Elaboration d’un indicateur de rentabilité corrigé du
risque
En cinquième lieu, on observe la création d’indicateurs de rentabilité corrigés du risque.
Précédemment, nous évoquions la relation rentabilité et risque mais ici, avec les nouveaux
modèles de risques intégrés à la rentabilité, comme les modèles RAROC, nous nous trouvons
dans une logique l’on essaie de corriger la performance du risque que l’on a accepté de
prendre. Ce n’est pas pareil de rechercher une rentabilité de 15% avec un risque extrêmement
fort et de rechercher une rentabilité de 10% avec un risque extrêmement faible. Encore faut-il
pouvoir quantifier le risque fort ou faible en termes d’impact sur la rentabilité. Dans ce
domaine, les modèles RAROC ont été très loin et ils sont très utilisés dans l’aide à la
tarification.
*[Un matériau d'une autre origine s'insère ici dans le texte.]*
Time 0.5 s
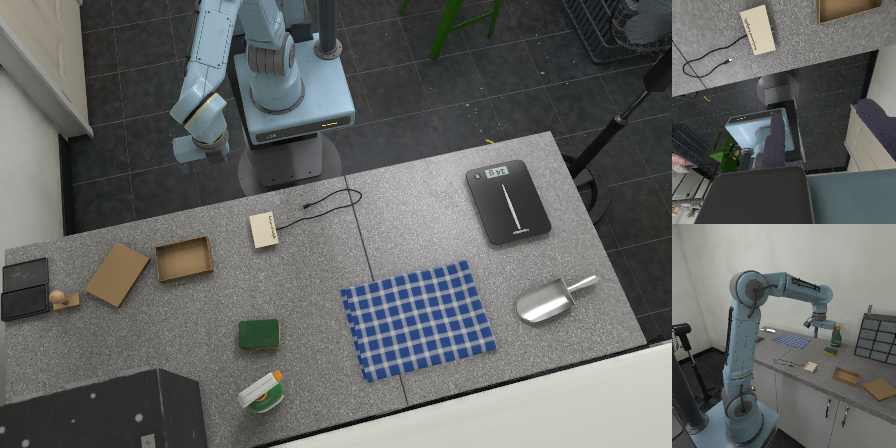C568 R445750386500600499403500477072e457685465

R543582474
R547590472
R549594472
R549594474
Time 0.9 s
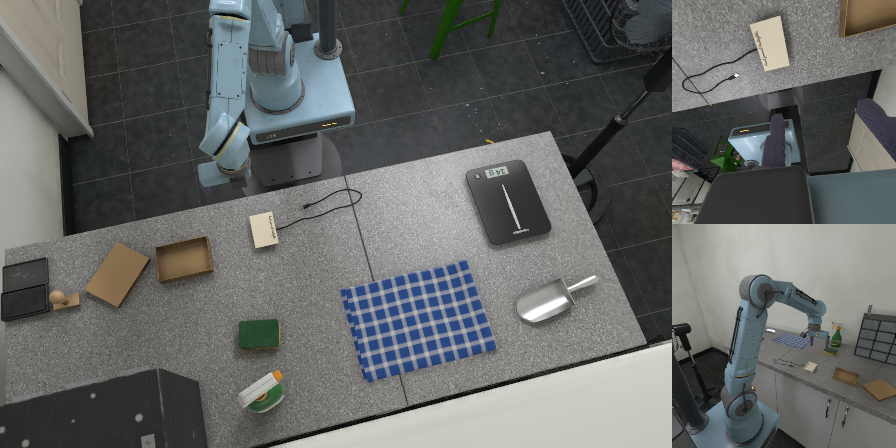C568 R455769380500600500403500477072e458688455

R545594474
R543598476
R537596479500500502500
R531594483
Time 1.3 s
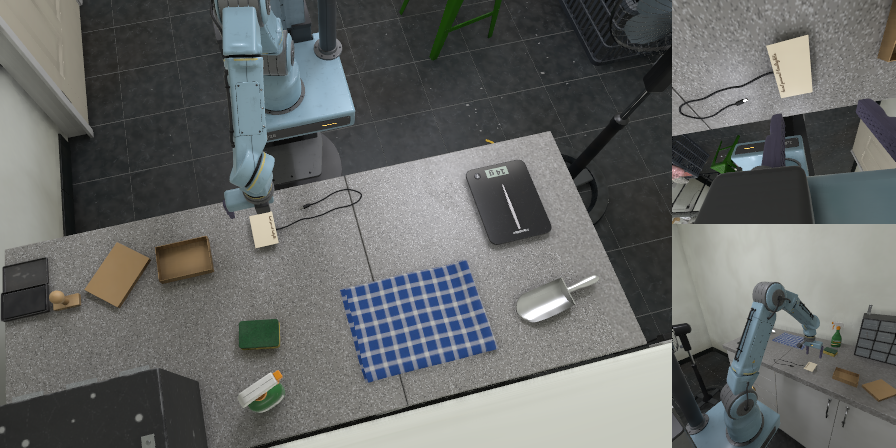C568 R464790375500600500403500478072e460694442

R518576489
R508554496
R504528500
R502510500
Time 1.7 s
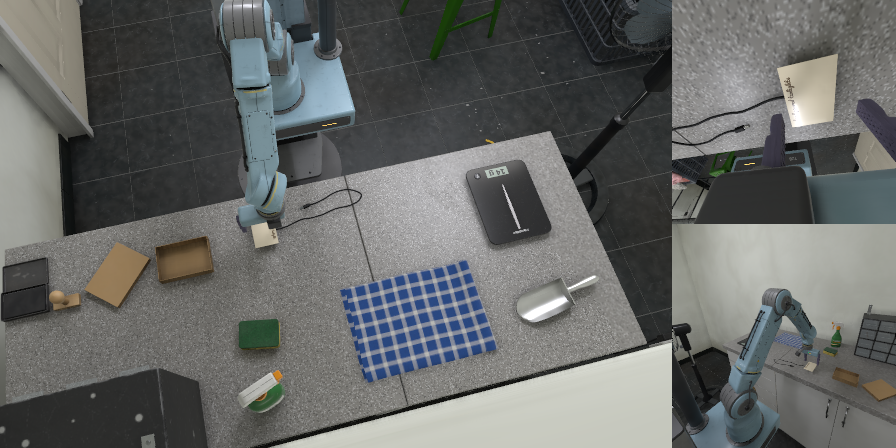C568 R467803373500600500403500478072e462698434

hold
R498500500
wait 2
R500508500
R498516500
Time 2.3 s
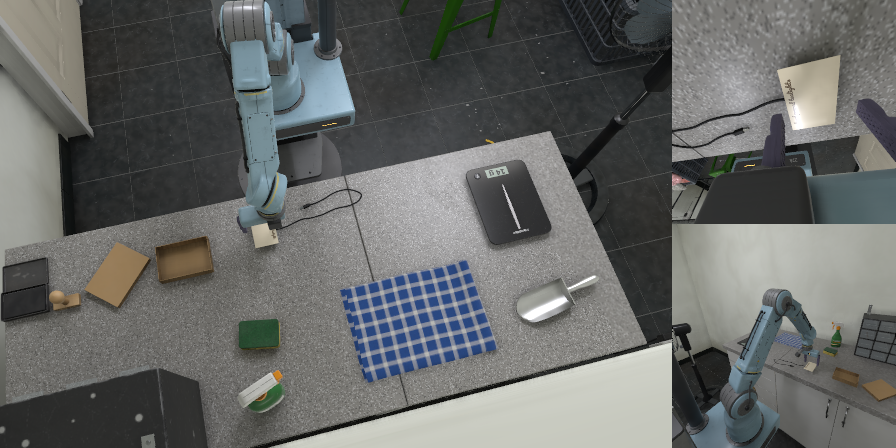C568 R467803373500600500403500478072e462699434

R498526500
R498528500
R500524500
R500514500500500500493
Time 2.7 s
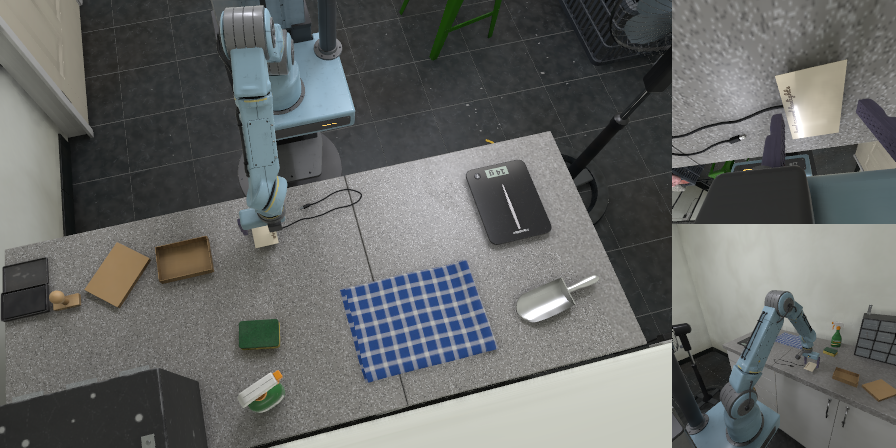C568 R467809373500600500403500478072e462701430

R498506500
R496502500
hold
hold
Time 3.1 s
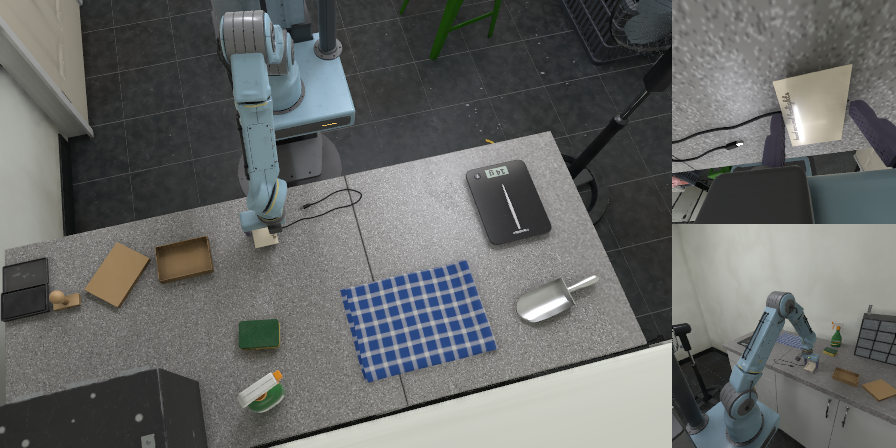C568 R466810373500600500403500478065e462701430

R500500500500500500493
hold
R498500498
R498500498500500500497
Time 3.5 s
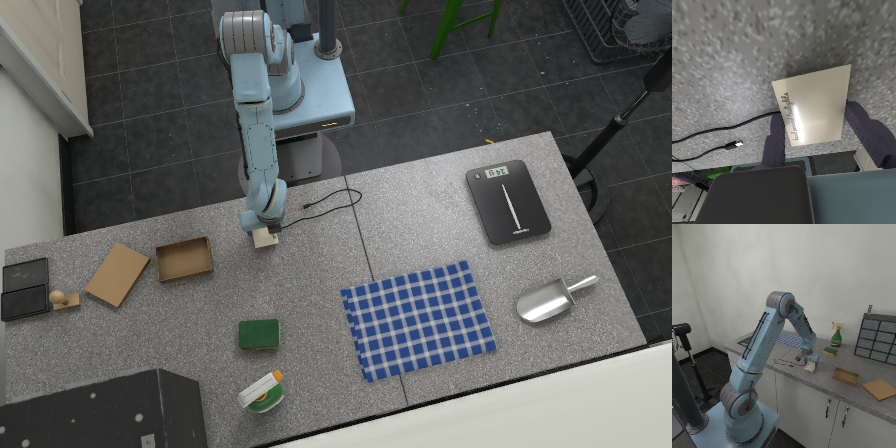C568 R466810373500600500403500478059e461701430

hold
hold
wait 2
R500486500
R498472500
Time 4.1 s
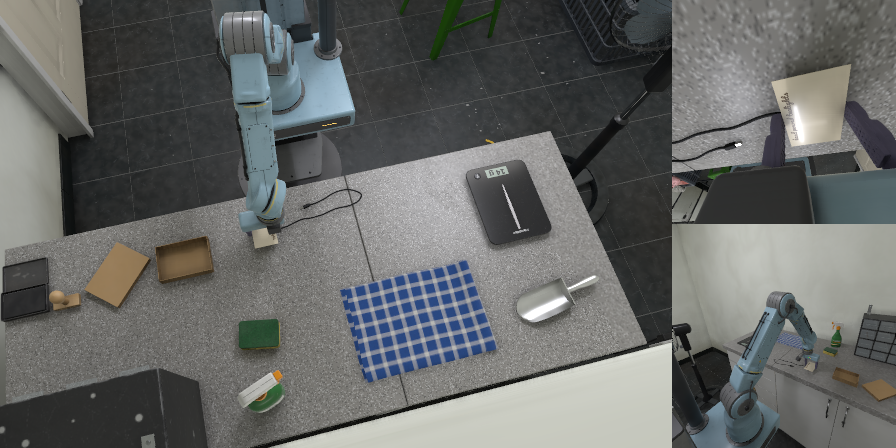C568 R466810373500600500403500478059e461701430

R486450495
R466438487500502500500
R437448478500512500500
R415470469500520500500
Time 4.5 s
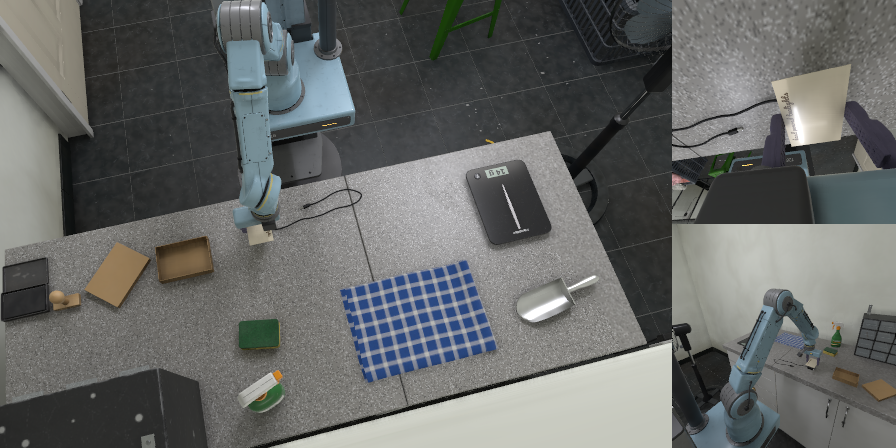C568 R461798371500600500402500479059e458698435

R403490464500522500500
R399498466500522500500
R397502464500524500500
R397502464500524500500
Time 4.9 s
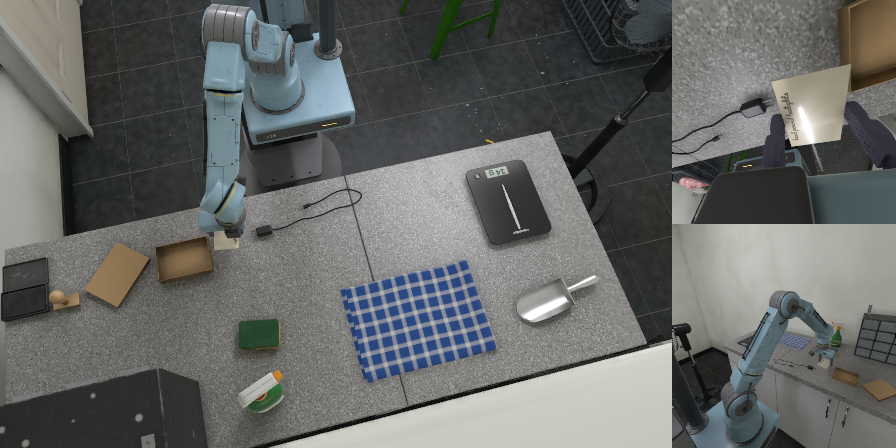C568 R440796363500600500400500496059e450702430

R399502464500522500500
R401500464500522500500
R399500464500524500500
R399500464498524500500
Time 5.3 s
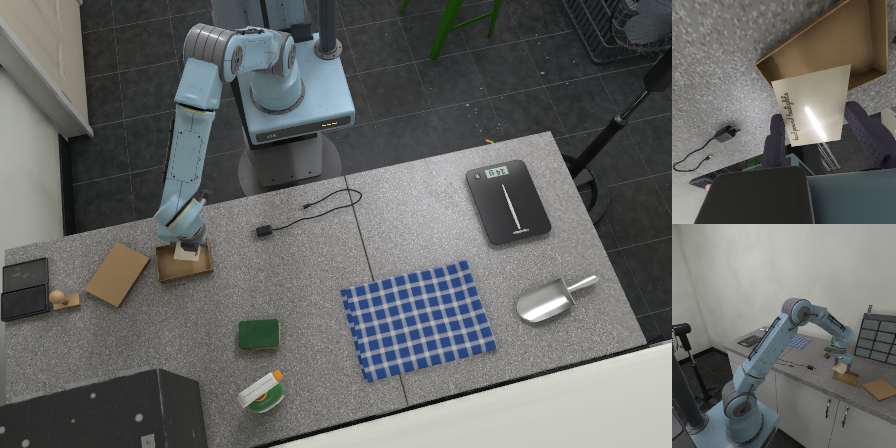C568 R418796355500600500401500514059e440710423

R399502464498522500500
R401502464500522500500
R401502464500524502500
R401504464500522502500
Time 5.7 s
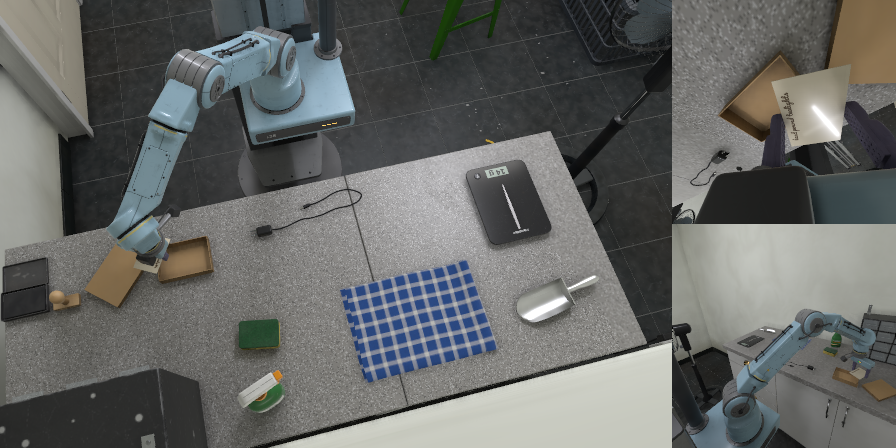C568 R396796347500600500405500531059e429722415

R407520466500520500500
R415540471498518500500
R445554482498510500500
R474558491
Est-ce qu’on tarifie correctement le client pour tenir compte du risque normal
qu’on va assurer ? Si le risque est anormal, il faudra prévoir des fonds propres supplémentaires
pour pouvoir supporter la perte exceptionnelle.
En conclusion, je voudrais souligner cette capacité à construire des métriques de risque en
termes monétaire et agrégeables, à construire des indicateurs de performance corrigés du risque
et totalement intégrés, à construire des outils de reporting de l’exposition au risque qui soient
eux-mêmes globalisants et enfin à lier cette logique de prise de risque avec l’allocation à
prévoir pour couvrir le risque que l’on prend.